I know it seems insane, but it's actually helping quite a bit for the few nodes that I've used it on. I think I need some clarity on that point is all.

2bndy5 commented 1 year ago

You're understanding is mostly correct. I would've checked in the addrList to make sure the mesh ID has an assigned address and respond with the static address if the static address contains the from_node address in its LSBytes (maybe that's along the lines of what this isStatic() does?). If the connecting node used the wrong routing node for the static address, then the master should return an invalid address (like 060).

So - the question: does the fact that I'm replying to from_node in (2) in any way affect the address that I ask the original inquiring node to adopt with my address reply? Or is that really just kind of a route to get back to that node?

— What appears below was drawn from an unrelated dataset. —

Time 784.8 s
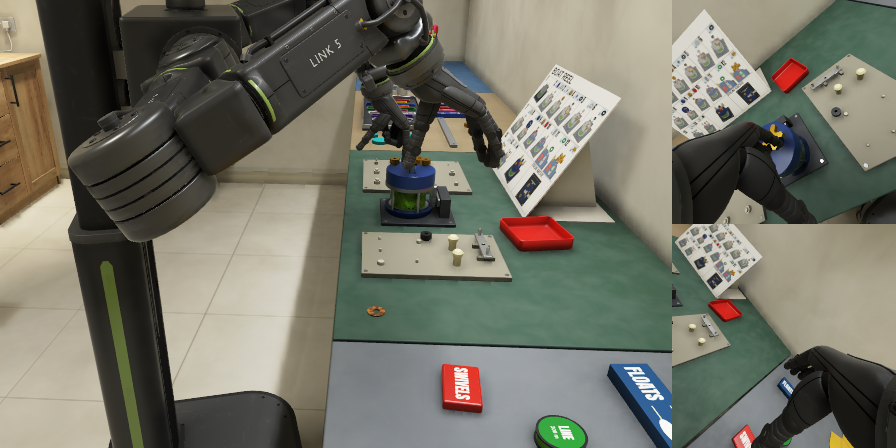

The routing node does not adopt a new address. It is simply used to forward the request/response between the master and connecting node. I'm not sure if I'm understanding that question right.

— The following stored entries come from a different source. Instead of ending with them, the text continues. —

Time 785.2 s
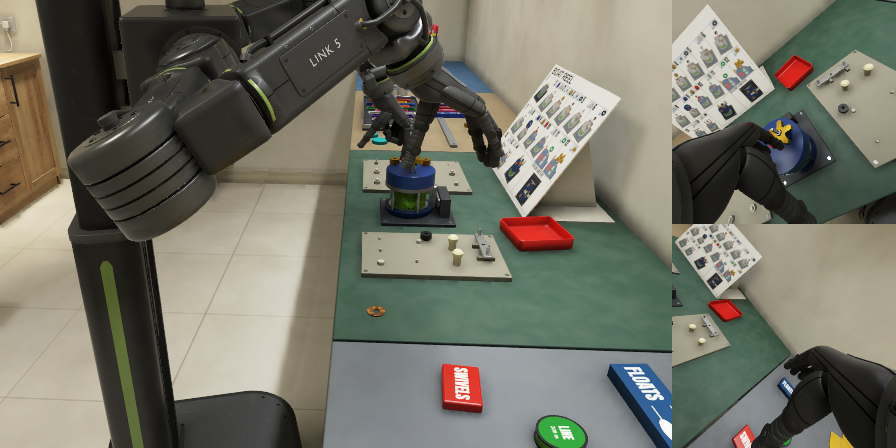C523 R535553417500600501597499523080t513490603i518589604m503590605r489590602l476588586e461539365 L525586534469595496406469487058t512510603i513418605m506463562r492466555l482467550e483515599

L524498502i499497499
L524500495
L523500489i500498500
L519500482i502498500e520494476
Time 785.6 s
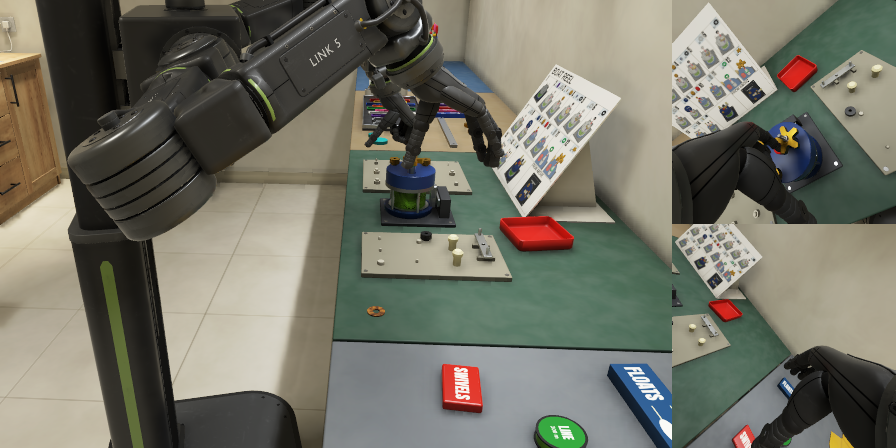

svdasein commented 1 year ago

I have the first part covered; isStatic(nodeID) would only return true if the address already existed in addrList and was also marked as static -- in which case there's already an address there.

On the second part - to paraphrase - the routing node does not modify the address returned by the master, right? (The routing node does not care - just pass-through)?

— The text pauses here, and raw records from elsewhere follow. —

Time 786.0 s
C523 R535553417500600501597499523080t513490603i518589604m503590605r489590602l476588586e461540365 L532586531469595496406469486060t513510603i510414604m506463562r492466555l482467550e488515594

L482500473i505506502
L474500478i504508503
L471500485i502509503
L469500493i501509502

2bndy5 commented 1 year ago

Yes to "just pass-through".

My main point was to be sure that the connecting node isn't given the static address if the route does not correspond with the static address. If you give the connecting node an address that doesn't use the actual route the request took to master, then undefined behavior may occur after the connecting node adopts the static address -- meaning the connecting node could orphan itself when using an unexpected route-to-master.

svdasein commented 1 year ago

Got it. Ok - thanks - closing again (oh - it's already closed)

svdasein commented 1 year ago

So - just a little follow up - you will probably chuckle.

I got that whole static addrs thing dialed in, and while it sorta helped the issues I was seeing it was not the magic bullet I was hoping for.

So then I got this other idea - maybe I'm just being too damn chatty on the network. So I re-coded all the nodes to be "mostly quiet" unless they have something important to say (I had been doing something other than that). "Oh. It's all good now".

So basically - you really wanna shoot for seconds per packet rather than packets per second.

2bndy5 commented 1 year ago

sounds about right 👍🏼

FWIW, you picked up the mesh mechanics pretty quickly. It took me weeks of review the code from both net layers to fully understand it all. Afterward, I added a lot of explanatory comments to the source and wrote that super basic topology page, so others could gain an understanding faster than I did.

Avamander commented 1 year ago

It's certainly possible to do many many messages per second, the difficult part is coordinating it. I implemented time synchronization (and also message integrity) and started doing very rudimentary time-slotting, tremendously more reliable.

Generally though, great way to rediscover why other protocols (e.g. even WiFi) have been built like they have.